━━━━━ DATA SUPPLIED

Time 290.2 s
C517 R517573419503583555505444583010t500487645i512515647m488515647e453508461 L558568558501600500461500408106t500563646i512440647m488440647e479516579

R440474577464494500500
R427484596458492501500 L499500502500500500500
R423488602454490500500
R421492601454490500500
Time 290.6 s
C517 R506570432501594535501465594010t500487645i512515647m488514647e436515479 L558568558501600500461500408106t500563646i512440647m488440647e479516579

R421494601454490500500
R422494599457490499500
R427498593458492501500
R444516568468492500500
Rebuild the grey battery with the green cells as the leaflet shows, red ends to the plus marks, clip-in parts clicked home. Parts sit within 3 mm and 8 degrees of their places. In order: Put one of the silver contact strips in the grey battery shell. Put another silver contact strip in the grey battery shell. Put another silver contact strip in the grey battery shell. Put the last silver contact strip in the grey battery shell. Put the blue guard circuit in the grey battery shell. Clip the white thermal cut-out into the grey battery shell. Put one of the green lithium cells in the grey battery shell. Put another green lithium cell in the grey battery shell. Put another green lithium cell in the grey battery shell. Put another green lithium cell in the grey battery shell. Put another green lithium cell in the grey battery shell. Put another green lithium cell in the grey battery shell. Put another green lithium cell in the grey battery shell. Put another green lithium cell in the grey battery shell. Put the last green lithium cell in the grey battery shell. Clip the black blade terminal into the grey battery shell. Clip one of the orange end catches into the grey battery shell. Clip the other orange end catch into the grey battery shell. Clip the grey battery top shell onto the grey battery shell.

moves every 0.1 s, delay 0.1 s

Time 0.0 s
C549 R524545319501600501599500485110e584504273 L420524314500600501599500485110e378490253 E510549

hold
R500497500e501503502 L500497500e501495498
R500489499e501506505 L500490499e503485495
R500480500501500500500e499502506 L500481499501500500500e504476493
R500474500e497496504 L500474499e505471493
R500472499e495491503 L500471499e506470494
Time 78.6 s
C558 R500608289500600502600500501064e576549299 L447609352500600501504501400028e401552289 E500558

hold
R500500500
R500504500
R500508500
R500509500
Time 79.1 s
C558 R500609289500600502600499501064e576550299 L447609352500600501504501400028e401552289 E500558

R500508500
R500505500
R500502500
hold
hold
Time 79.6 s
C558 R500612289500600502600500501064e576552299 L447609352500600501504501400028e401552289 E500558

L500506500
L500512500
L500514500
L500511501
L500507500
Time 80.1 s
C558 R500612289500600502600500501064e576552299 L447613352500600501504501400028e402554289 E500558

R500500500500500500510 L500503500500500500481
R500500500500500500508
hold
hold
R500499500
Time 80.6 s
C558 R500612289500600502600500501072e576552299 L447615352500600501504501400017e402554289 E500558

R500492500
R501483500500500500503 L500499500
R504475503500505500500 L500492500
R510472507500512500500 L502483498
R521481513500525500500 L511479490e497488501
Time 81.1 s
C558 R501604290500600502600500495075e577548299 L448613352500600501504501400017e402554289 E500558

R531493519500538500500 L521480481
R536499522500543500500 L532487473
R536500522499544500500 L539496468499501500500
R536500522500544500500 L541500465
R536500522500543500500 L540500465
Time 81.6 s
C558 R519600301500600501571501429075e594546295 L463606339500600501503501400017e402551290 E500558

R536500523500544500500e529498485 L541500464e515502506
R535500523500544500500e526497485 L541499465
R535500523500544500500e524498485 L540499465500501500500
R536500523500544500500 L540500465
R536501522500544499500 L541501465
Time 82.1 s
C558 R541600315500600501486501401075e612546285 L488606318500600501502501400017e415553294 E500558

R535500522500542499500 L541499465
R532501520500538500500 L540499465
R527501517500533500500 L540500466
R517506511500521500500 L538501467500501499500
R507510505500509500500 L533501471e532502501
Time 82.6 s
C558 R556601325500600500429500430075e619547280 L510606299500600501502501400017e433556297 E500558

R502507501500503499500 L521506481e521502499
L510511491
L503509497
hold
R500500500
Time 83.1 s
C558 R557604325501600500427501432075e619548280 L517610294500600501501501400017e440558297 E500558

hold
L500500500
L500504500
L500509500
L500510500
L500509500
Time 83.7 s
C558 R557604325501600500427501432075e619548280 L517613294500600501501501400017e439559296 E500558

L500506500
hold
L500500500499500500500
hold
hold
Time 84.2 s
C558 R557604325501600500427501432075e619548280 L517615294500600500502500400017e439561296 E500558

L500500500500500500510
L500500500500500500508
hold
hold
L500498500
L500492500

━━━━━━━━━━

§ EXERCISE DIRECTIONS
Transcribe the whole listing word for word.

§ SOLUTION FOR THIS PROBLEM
Time 290.2 s
C517 R517573419503583555505444583010t500487645i512515647m488515647e453508461 L558568558501600500461500408106t500563646i512440647m488440647e479516579

R440474577464494500500
R427484596458492501500 L499500502500500500500
R423488602454490500500
R421492601454490500500
Time 290.6 s
C517 R506570432501594535501465594010t500487645i512515647m488514647e436515479 L558568558501600500461500408106t500563646i512440647m488440647e479516579

R421494601454490500500
R422494599457490499500
R427498593458492501500
R444516568468492500500
Rebuild the grey battery with the green cells as the leaflet shows, red ends to the plus marks, clip-in parts clicked home. Parts sit within 3 mm and 8 degrees of their places. In order: Put one of the silver contact strips in the grey battery shell. Put another silver contact strip in the grey battery shell. Put another silver contact strip in the grey battery shell. Put the last silver contact strip in the grey battery shell. Put the blue guard circuit in the grey battery shell. Clip the white thermal cut-out into the grey battery shell. Put one of the green lithium cells in the grey battery shell. Put another green lithium cell in the grey battery shell. Put another green lithium cell in the grey battery shell. Put another green lithium cell in the grey battery shell. Put another green lithium cell in the grey battery shell. Put another green lithium cell in the grey battery shell. Put another green lithium cell in the grey battery shell. Put another green lithium cell in the grey battery shell. Put the last green lithium cell in the grey battery shell. Clip the black blade terminal into the grey battery shell. Clip one of the orange end catches into the grey battery shell. Clip the other orange end catch into the grey battery shell. Clip the grey battery top shell onto the grey battery shell.

moves every 0.1 s, delay 0.1 s

Time 0.0 s
C549 R524545319501600501599500485110e584504273 L420524314500600501599500485110e378490253 E510549

hold
R500497500e501503502 L500497500e501495498
R500489499e501506505 L500490499e503485495
R500480500501500500500e499502506 L500481499501500500500e504476493
R500474500e497496504 L500474499e505471493
R500472499e495491503 L500471499e506470494
Time 78.6 s
C558 R500608289500600502600500501064e576549299 L447609352500600501504501400028e401552289 E500558

hold
R500500500
R500504500
R500508500
R500509500
Time 79.1 s
C558 R500609289500600502600499501064e576550299 L447609352500600501504501400028e401552289 E500558

R500508500
R500505500
R500502500
hold
hold
Time 79.6 s
C558 R500612289500600502600500501064e576552299 L447609352500600501504501400028e401552289 E500558

L500506500
L500512500
L500514500
L500511501
L500507500
Time 80.1 s
C558 R500612289500600502600500501064e576552299 L447613352500600501504501400028e402554289 E500558

R500500500500500500510 L500503500500500500481
R500500500500500500508
hold
hold
R500499500
Time 80.6 s
C558 R500612289500600502600500501072e576552299 L447615352500600501504501400017e402554289 E500558

R500492500
R501483500500500500503 L500499500
R504475503500505500500 L500492500
R510472507500512500500 L502483498
R521481513500525500500 L511479490e497488501
Time 81.1 s
C558 R501604290500600502600500495075e577548299 L448613352500600501504501400017e402554289 E500558

R531493519500538500500 L521480481
R536499522500543500500 L532487473
R536500522499544500500 L539496468499501500500
R536500522500544500500 L541500465
R536500522500543500500 L540500465
Time 81.6 s
C558 R519600301500600501571501429075e594546295 L463606339500600501503501400017e402551290 E500558

R536500523500544500500e529498485 L541500464e515502506
R535500523500544500500e526497485 L541499465
R535500523500544500500e524498485 L540499465500501500500
R536500523500544500500 L540500465
R536501522500544499500 L541501465
Time 82.1 s
C558 R541600315500600501486501401075e612546285 L488606318500600501502501400017e415553294 E500558

R535500522500542499500 L541499465
R532501520500538500500 L540499465
R527501517500533500500 L540500466
R517506511500521500500 L538501467500501499500
R507510505500509500500 L533501471e532502501
Time 82.6 s
C558 R556601325500600500429500430075e619547280 L510606299500600501502501400017e433556297 E500558

R502507501500503499500 L521506481e521502499
L510511491
L503509497
hold
R500500500
Time 83.1 s
C558 R557604325501600500427501432075e619548280 L517610294500600501501501400017e440558297 E500558

hold
L500500500
L500504500
L500509500
L500510500
L500509500
Time 83.7 s
C558 R557604325501600500427501432075e619548280 L517613294500600501501501400017e439559296 E500558

L500506500
hold
L500500500499500500500
hold
hold
Time 84.2 s
C558 R557604325501600500427501432075e619548280 L517615294500600500502500400017e439561296 E500558

L500500500500500500510
L500500500500500500508
hold
hold
L500498500
L500492500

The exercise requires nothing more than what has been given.